Fui ver "achaque" e a definição, como sempre, é perfeita: "1.doença ou mal-estar sem gravidade, geralmente recorrente/2.vício; defeito, 3.pretexto, 4.imputação sem fundamento (Do arábico ax-xagg, "dúvida; suspeita".

A partir do meio-século de vida deixa de haver um único sacana de um dia em que não haja um achaque, uma maleita, um toque, uma dor esquisita num dos milhares de componentes do nosso corpo com capacidade para a avaria.
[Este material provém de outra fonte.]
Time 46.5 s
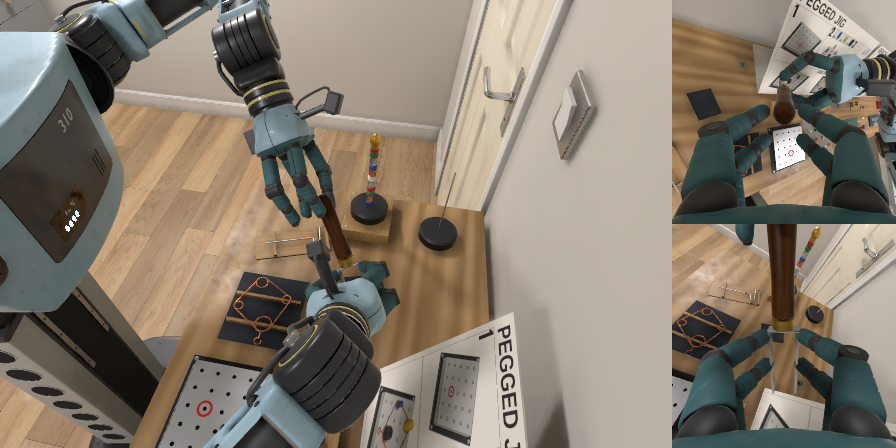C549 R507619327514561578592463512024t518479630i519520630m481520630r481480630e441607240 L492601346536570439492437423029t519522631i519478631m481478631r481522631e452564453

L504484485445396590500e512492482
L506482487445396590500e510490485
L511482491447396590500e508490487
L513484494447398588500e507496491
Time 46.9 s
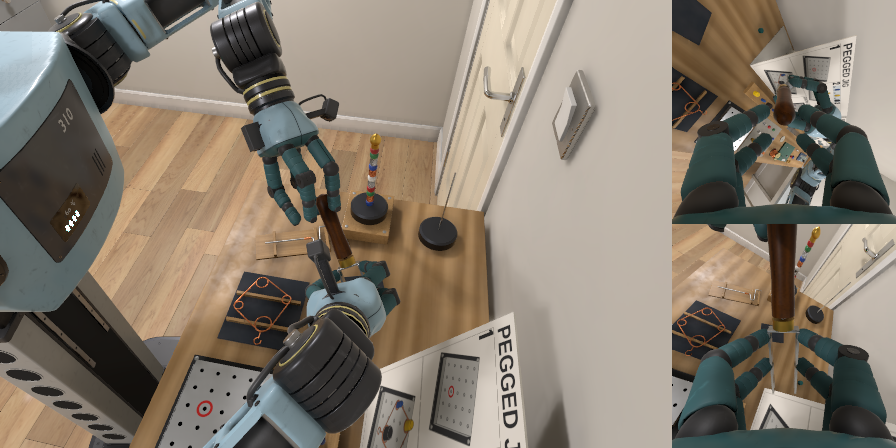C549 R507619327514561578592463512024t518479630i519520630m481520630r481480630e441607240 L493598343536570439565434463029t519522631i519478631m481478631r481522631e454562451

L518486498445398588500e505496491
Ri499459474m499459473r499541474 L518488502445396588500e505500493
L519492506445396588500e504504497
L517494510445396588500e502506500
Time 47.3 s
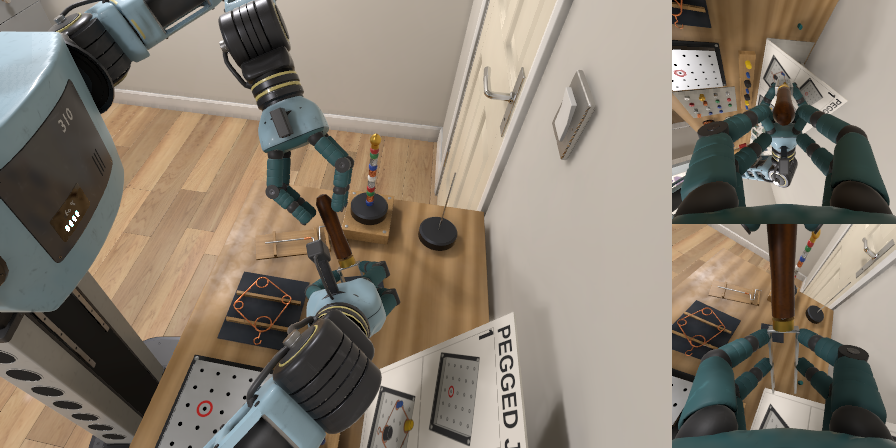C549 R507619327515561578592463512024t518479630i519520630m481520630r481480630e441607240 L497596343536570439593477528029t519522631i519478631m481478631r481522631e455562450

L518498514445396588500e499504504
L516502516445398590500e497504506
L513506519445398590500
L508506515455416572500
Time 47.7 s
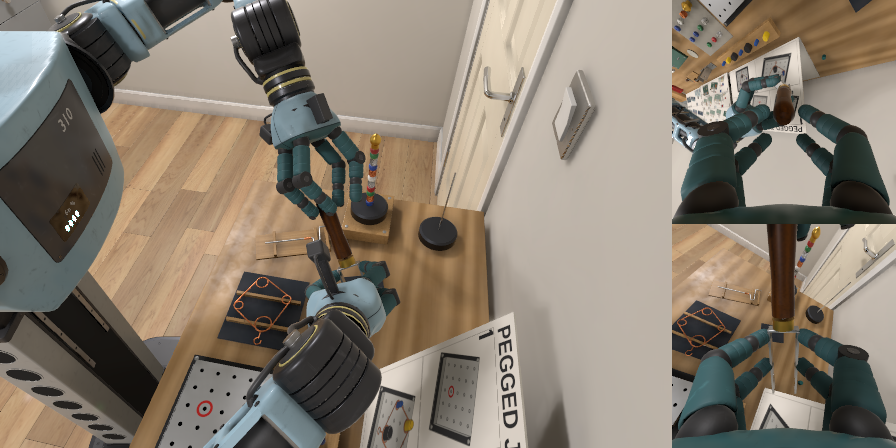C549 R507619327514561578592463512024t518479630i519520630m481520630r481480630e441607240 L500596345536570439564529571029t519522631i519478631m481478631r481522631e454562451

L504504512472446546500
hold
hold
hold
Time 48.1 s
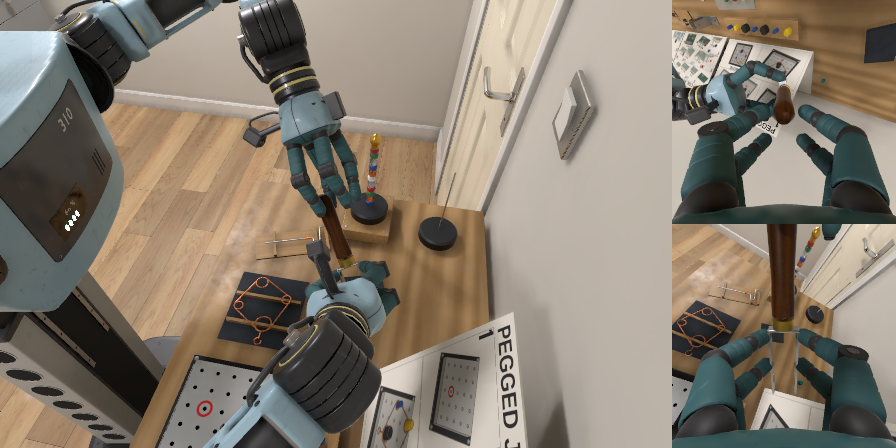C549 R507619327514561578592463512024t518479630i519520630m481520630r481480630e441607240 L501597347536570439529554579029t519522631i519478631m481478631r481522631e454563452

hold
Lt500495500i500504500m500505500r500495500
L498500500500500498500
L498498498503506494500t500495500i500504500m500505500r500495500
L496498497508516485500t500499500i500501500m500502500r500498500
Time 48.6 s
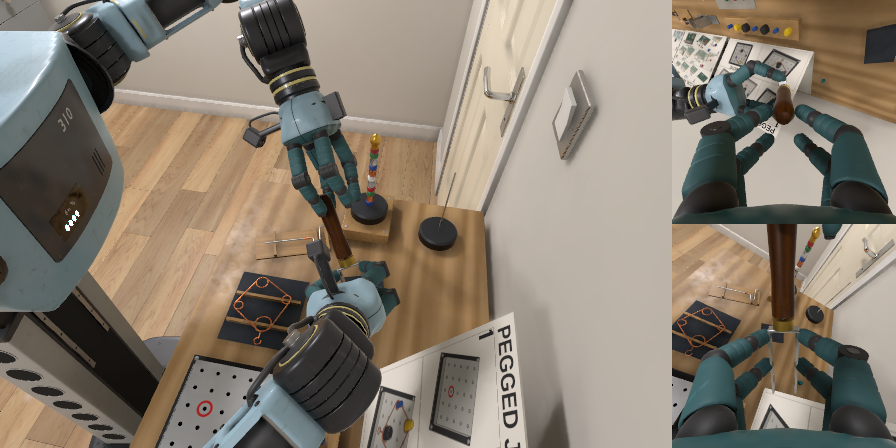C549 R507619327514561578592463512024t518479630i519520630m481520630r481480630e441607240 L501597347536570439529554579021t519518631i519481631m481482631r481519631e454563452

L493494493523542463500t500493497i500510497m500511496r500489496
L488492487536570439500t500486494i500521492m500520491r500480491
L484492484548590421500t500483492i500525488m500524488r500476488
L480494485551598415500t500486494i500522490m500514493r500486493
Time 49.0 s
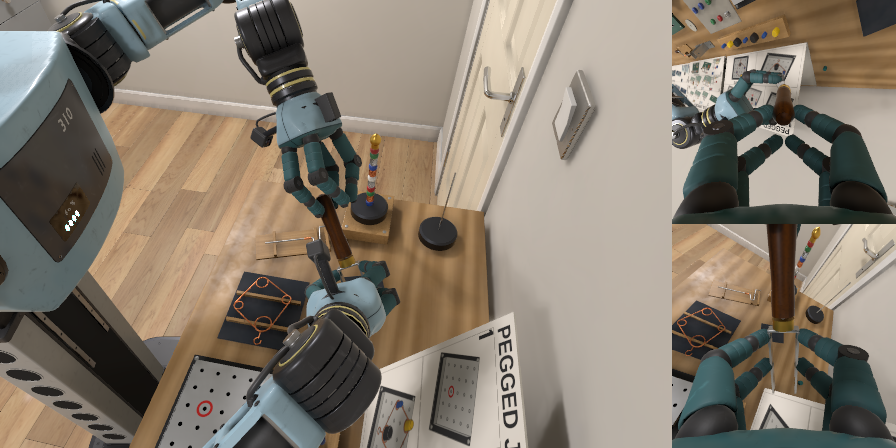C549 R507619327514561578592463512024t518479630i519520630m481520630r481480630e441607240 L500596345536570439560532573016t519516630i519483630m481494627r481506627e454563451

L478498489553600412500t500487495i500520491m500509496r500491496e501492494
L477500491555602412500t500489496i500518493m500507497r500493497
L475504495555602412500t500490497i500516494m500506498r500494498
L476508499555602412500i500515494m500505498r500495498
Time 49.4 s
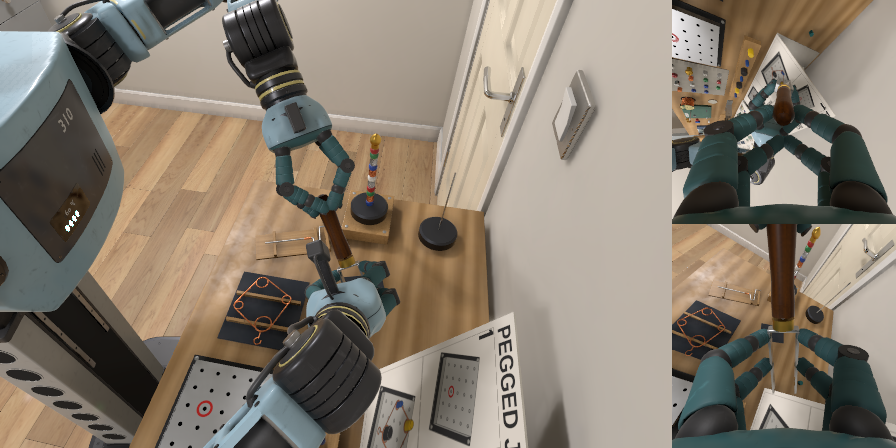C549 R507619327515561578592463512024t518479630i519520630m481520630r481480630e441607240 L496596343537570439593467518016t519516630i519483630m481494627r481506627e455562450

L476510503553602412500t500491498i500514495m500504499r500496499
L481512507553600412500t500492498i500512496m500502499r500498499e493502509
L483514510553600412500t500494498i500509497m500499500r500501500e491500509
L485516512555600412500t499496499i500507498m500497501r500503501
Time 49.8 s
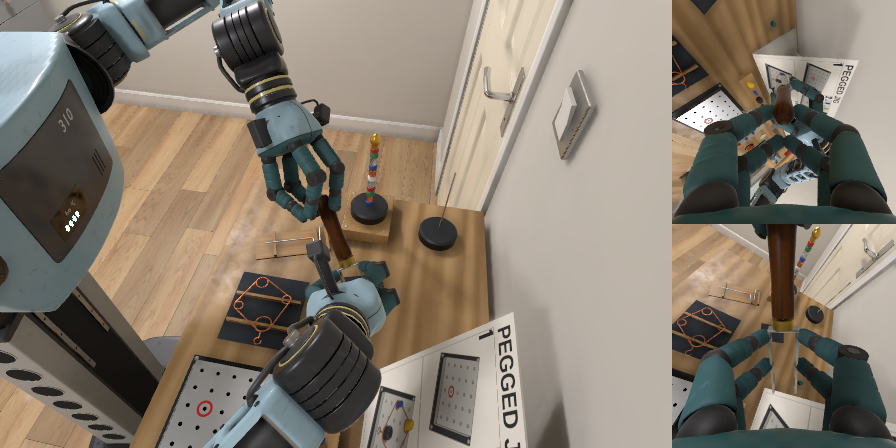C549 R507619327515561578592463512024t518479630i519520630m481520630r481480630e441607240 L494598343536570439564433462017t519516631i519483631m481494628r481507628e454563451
Durante uns dias ainda se sonha que ainda nos espera um dia sem qualquer ax-xagg. Mas esse dia não vem tantas vezes seguidas que é o sonho que desaparece, nunca a dor.

Também é verdade que, com a idade, ficamos mais rabugentos, ampliando-se a nossa definição de achaque. Rabujar torna-se num belo passatempo. Quando se acorda ainda há uns segundos de lusco-fusco em que não se dá pela localização do achaque. É maior o prazer quando ocorre num lugar anteriormente livre de sofrimentos: por exemplo, naquela zona do antebraço que parecia isenta de anomalias.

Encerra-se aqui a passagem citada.